Friday, August 21, 2009

Sucessful Marriage

A couple weeks ago, I went to see the movie Julie and Julia. I was less than enchanted with the storyline about the woman cooking through the cookbook (although it did inspire me to create a blog with some theme and, you know, get a book deal and make millions...but that is less-than-likely to happen), but I was very taken by the marriage between Julia Child and her husband, Paul. Aside from being an adorable couple (which I attribute in part to their real-life partnership and in part to the magic of Hollywood and amazing actors), they were just so functional together, which was quite nice to see. No doom and gloom and discord for them. Thank you for the change of pace, Hollywood.

Now, I've always been very pragmatic about marriage, even before I was a married woman myself. I have never been under the illusion that marriage is a cakewalk or that there won't be tough times. I subscribe to the philosophy that marriage involves a choice every day; that you wake up every morning and recommit to your spouse, regardless of the feelings or happiness or frustrations that are a part of the current nuptial milieu. I admit to stealing this philosophy from the movie "Keeping the Faith," but it seems sound advice. I think that recognizing this as a philosophy BEFORE I got married allowed me the chance to really commit to the decision I was making the day I got married. It wasn't a whim, it wasn't all romance and hearts a-flutter, it was me committing to choose marriage each day of my life. I know it sounds ridiculously pragmatic and void of emotion, but this frame of mind is, for me, a solid underpinning for a strong marriage.

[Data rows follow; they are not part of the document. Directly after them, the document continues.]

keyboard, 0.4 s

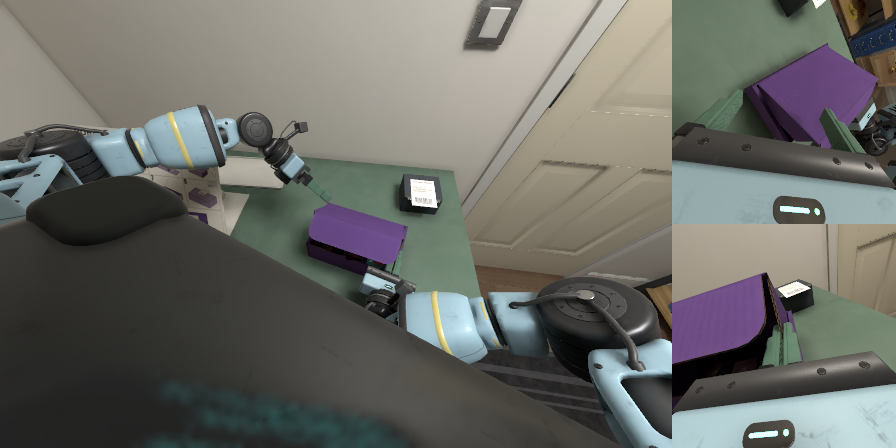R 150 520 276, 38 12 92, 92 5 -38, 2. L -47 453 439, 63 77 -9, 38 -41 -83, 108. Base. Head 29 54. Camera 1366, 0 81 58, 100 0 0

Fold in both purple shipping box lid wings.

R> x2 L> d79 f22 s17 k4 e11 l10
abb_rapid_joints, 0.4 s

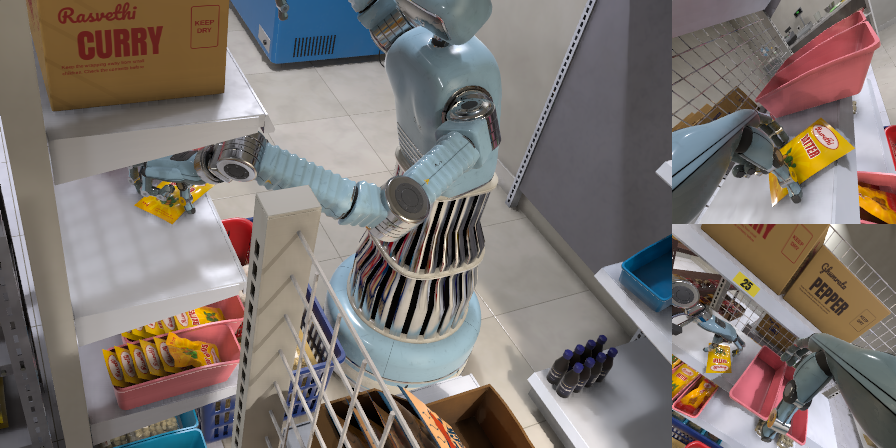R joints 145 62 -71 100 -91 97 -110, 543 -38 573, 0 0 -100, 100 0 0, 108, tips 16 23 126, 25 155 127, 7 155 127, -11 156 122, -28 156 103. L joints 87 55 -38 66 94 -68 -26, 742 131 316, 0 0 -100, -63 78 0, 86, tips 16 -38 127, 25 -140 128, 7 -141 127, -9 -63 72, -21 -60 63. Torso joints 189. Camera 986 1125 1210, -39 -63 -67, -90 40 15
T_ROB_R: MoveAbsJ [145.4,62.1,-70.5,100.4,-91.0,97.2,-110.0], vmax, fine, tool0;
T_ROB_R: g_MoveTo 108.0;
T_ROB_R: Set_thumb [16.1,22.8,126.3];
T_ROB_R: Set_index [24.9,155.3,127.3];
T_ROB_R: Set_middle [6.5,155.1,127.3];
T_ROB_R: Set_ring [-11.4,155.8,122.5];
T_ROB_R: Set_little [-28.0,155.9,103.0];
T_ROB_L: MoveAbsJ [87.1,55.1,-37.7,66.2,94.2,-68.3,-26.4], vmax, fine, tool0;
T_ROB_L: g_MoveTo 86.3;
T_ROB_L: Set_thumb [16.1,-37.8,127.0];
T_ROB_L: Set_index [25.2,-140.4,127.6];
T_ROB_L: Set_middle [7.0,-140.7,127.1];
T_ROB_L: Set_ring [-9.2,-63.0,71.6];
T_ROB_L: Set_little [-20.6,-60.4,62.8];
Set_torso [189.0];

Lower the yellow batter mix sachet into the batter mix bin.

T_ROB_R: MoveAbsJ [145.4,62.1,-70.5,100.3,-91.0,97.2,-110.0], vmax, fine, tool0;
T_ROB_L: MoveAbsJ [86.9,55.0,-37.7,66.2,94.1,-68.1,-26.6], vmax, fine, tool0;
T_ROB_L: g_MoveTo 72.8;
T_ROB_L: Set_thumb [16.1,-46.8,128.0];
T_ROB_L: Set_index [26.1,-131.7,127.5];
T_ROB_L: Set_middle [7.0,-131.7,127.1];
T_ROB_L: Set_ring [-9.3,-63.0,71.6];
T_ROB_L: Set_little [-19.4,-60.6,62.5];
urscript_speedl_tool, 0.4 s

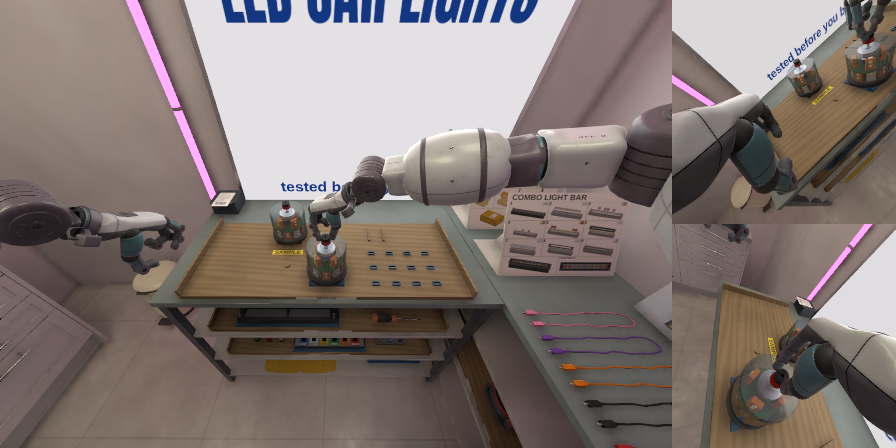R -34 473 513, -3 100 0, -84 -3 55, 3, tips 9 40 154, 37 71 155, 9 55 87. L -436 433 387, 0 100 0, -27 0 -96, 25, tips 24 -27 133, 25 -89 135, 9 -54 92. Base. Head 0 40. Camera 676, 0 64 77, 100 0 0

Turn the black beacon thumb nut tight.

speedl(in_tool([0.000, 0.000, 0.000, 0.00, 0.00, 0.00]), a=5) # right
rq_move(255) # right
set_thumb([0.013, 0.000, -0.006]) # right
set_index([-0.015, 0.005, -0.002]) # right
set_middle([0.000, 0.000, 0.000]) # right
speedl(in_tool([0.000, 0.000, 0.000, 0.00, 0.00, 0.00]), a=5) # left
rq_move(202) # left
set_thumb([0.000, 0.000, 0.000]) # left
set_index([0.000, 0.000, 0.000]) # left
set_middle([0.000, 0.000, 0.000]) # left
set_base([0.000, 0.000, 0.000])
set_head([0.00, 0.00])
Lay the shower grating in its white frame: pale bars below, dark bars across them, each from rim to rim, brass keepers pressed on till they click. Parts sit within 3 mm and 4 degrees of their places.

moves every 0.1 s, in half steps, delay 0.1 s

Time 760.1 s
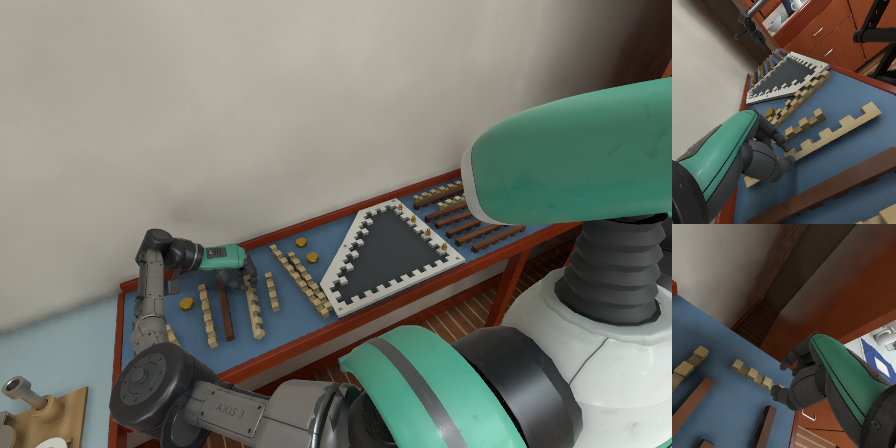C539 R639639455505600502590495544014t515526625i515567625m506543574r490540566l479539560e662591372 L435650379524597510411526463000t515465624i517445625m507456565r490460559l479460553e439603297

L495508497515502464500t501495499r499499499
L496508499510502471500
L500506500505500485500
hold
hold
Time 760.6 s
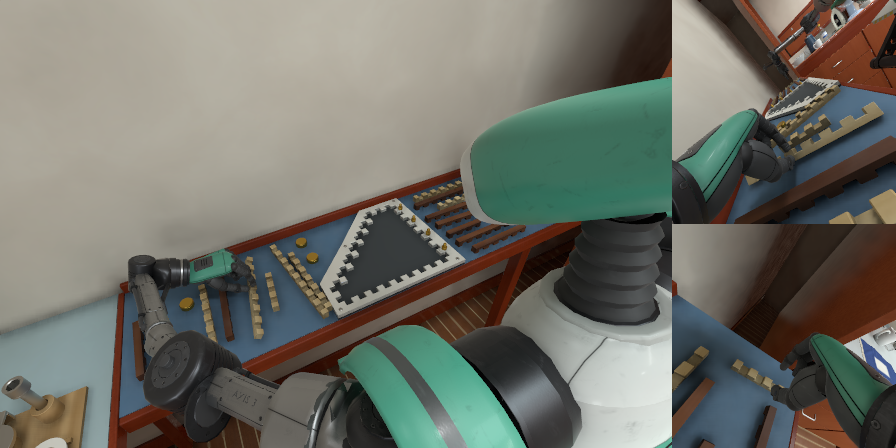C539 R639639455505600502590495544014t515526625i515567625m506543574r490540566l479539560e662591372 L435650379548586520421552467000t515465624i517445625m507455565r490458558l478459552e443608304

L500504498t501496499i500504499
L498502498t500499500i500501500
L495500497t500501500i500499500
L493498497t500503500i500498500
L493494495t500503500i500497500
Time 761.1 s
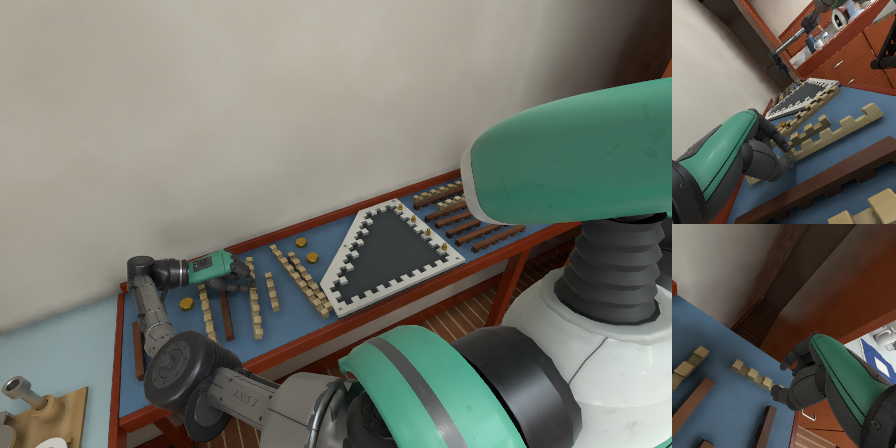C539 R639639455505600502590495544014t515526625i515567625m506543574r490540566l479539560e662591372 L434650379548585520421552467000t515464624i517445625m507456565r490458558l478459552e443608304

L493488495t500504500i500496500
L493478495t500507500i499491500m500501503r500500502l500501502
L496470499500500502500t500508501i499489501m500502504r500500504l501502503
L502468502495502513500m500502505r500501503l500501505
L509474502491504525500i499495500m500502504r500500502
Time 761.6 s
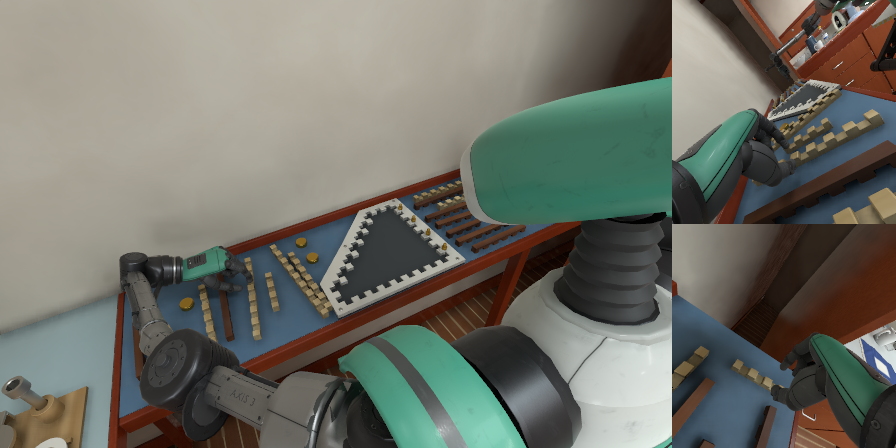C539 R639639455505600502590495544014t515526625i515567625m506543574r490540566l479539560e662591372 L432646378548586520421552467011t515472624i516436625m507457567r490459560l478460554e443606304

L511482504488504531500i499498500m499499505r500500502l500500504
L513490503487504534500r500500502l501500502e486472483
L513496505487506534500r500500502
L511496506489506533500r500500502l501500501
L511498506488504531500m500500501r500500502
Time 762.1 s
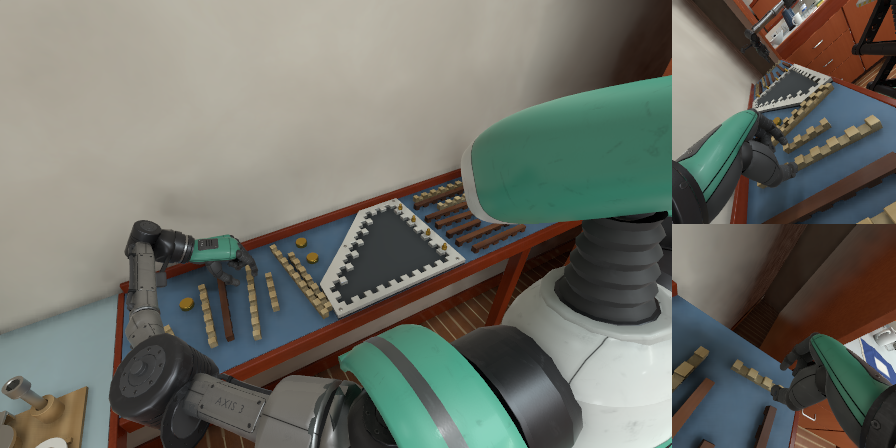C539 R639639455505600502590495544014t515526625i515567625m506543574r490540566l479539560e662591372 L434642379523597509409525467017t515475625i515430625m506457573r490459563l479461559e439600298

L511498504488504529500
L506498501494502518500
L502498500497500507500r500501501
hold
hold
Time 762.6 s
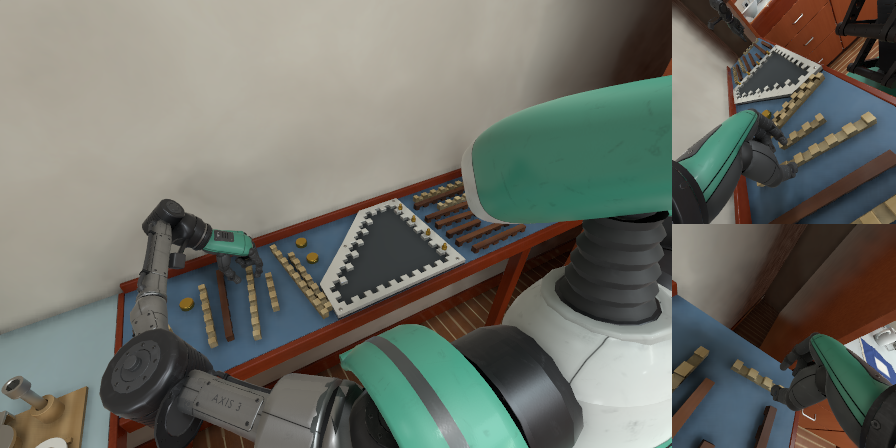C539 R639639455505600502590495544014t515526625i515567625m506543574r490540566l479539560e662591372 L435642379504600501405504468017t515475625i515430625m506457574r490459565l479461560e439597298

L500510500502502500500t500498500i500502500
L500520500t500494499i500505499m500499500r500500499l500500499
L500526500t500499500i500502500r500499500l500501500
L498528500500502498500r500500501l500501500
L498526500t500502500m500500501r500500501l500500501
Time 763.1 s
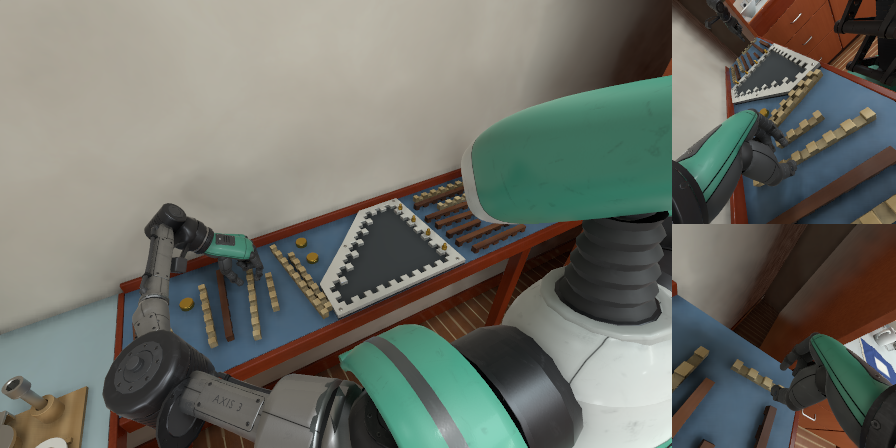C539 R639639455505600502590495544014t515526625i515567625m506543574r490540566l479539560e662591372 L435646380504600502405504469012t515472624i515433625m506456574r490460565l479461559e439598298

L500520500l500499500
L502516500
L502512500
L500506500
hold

The beauty of my marriage thus far is that, along with this boring and practical undercurrent, married life has been fun! I genuinely enjoy being around Andy. We have fun, we laugh, we joke, we understand each others humor. We like to do the same things (well, some of the same things), and those things that we don't share as hobbies, we're tolerant of when the other partakes. In the movie, Julia and Paul seemed to similarly enjoy each other, even after several years of marriage, which was just so darn pleasant to see. I hope that as I grow older, and come into my own (in that hopeful, morphing and growing as one ages kind of way), Andy and I continue to enjoy one another, and have fun together. If we don't always, I'll continue to choose marriage, but I think that we'll be far happier if we're able to maintain the humorous and enjoyable connection we have now in our relative youth.